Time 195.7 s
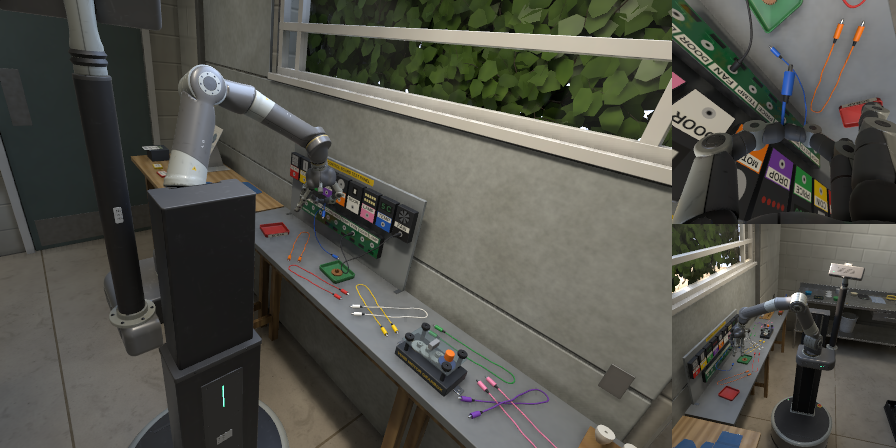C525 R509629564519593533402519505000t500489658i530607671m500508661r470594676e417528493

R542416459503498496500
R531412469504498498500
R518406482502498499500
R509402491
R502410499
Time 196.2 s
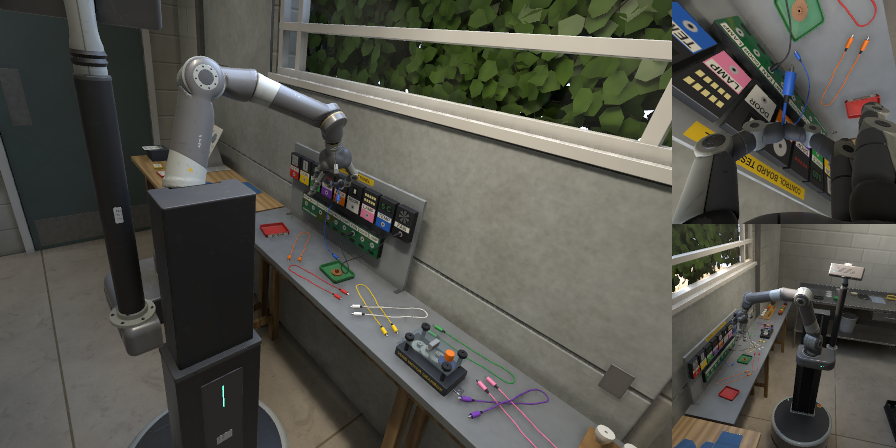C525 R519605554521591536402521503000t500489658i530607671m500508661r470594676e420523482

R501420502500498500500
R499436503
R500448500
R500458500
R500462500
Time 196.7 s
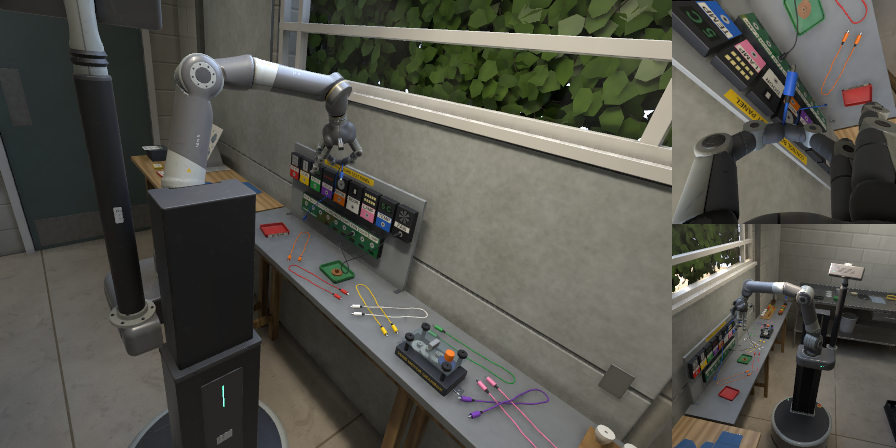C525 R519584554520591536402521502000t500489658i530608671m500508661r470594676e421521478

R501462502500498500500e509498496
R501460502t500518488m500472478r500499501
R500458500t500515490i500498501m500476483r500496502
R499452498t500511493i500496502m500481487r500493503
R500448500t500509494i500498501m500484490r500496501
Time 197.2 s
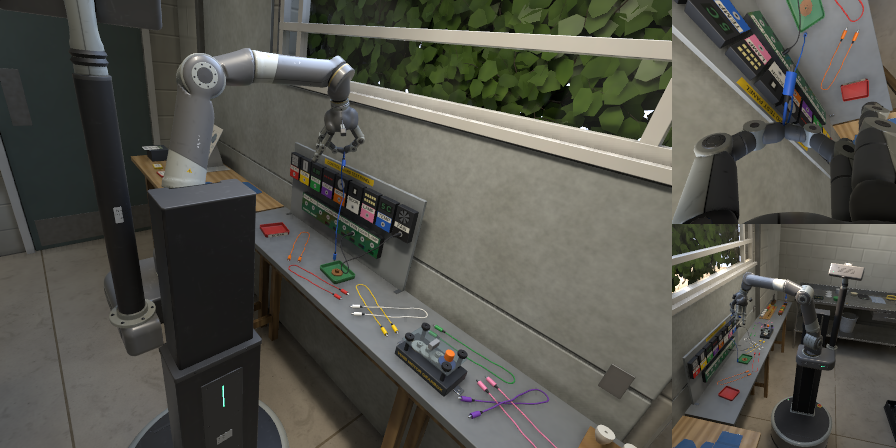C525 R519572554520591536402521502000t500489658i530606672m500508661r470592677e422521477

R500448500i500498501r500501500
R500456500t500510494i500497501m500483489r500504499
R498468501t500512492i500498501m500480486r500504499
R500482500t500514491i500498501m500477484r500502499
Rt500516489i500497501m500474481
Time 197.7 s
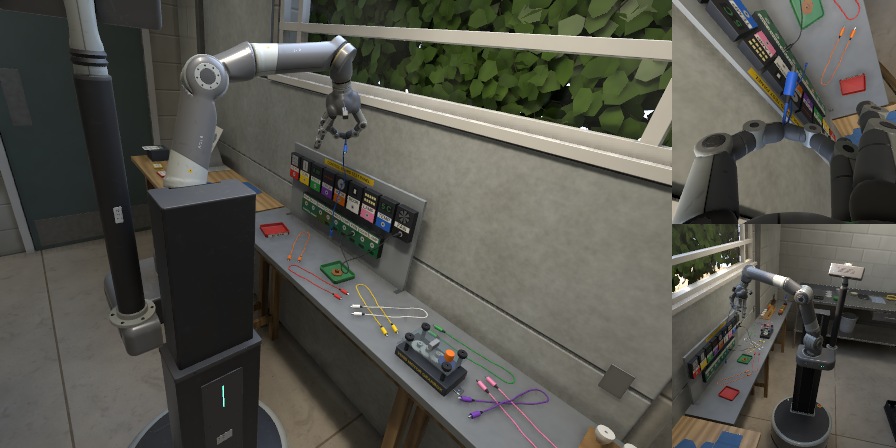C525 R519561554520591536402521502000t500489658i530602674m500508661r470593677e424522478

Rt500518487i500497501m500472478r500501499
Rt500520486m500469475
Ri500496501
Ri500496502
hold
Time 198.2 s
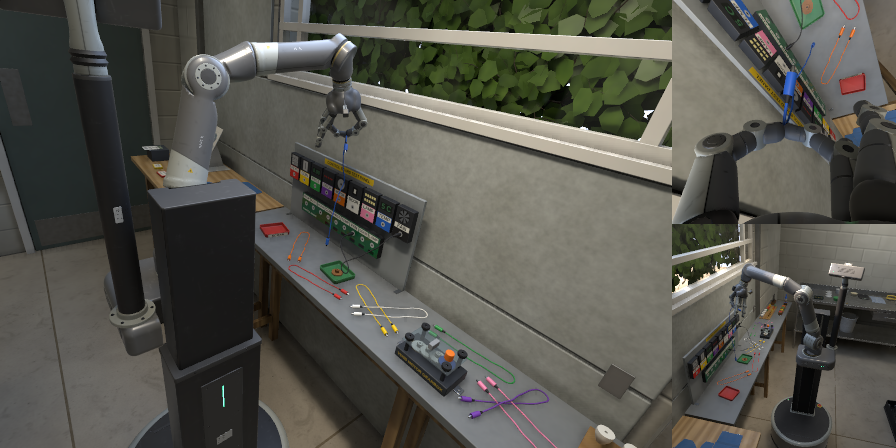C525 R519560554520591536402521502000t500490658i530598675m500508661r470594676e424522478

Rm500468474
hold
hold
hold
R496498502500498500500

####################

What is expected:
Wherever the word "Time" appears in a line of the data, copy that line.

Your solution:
Time 195.7 s
Time 196.2 s
Time 196.7 s
Time 197.2 s
Time 197.7 s
Time 198.2 s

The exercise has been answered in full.